Etapes des calculs  :

  • pour la “retraite système actuel” : multiplier l’indice de fin de carrière par la valeur de l’indice (mensuelle) et par 75% (carrière de 43 ans dans le service public) pour obtenir le montant brut mensuel de la retraite.
  • pour la “retraite à points” (méthode plus simple parait-il!) : calculer le montant du revenu brut (traitement indiciaire plus traitement indemnitaire (primes)) perçu durant toute la carrière (43 ans) ; multiplier cette somme par le % de cotisation ouvrant des droits (générant des points) : soit 25,31% ; diviser ce montant cotisé par 10 pour obtenir le nombre de points ; multiplier ce nombre de points par la valeur du point (valeur actuellement indiquée dans le rapport Delevoye : 0,55€) et diviser le résultat par 12 pour avoir le montant brut mensuel de la retraite..
  • Comparer le montant “retraite système actuel” et le montant “retraite par points” pour les deux carrières complètes. Cette comparaison ne sert qu’à simuler, pour un parcours donné, le montant de la retraite si le système actuel s’applique à toute la carrière (calcul sur le dernier indice) ou si le système par points s’applique à toute la carrière, sans prendre en compte les carrières mixtes, incomplètes, les décotes, les surcotes, les bonus, l’implication de l’âge pivot pardon de l’âge d’équilibre, … et majorations pour les enfants, les bonifications diverses, et surtout les retraites calculées pour partie sur l’ancien système et pour la partie restante sur le système à points…
  • Ce comparatif permet d’apprécier ce qu’il est nécessaire de faire en matière de rémunération pour que la retraite par points soit du même niveau que la retraite actuelle.

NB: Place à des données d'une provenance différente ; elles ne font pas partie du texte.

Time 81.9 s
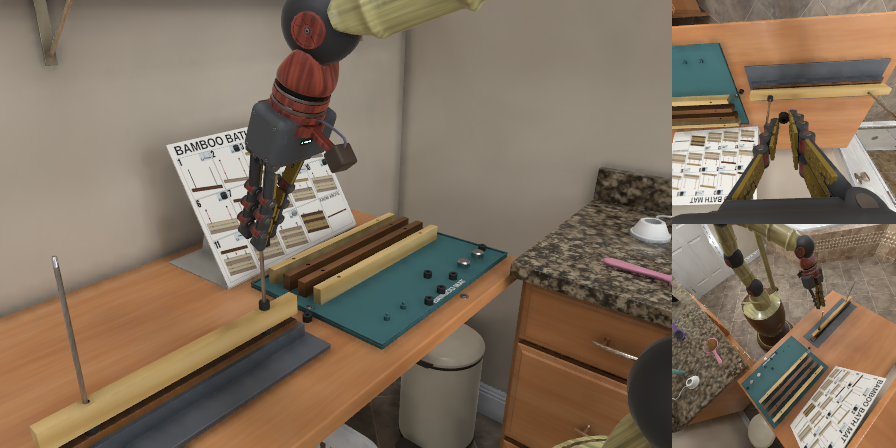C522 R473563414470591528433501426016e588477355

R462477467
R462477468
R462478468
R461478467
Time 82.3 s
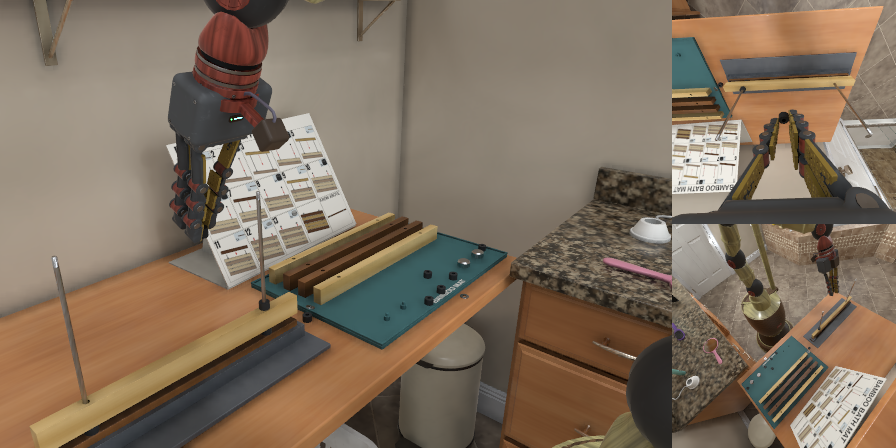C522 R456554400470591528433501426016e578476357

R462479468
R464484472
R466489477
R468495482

Tous les montants sont exprimés en BRUT

De par son parcours, chaque agent est dans une situation unique. Chacun peut faire le calcul pour voir l’impact de cette réforme sur le montant de sa retraite !  Vous pouvez renvoyer vos résultats à

contact at epst-sgen-cfdt.org … Nous traitons tous les messages reçus à cette adresse de façon parfaitement anonyme.

Nous avons d’autres simulations en rayon : demandez …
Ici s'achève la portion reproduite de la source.